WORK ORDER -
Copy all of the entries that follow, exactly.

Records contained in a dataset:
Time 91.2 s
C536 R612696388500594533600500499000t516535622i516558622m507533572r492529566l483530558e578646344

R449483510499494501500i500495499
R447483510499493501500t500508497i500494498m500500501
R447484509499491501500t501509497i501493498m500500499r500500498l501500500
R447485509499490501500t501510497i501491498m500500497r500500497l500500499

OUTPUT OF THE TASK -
Time 91.2 s
C536 R612696388500594533600500499000t516535622i516558622m507533572r492529566l483530558e578646344

R449483510499494501500i500495499
R447483510499493501500t500508497i500494498m500500501
R447484509499491501500t501509497i501493498m500500499r500500498l501500500
R447485509499490501500t501510497i501491498m500500497r500500497l500500499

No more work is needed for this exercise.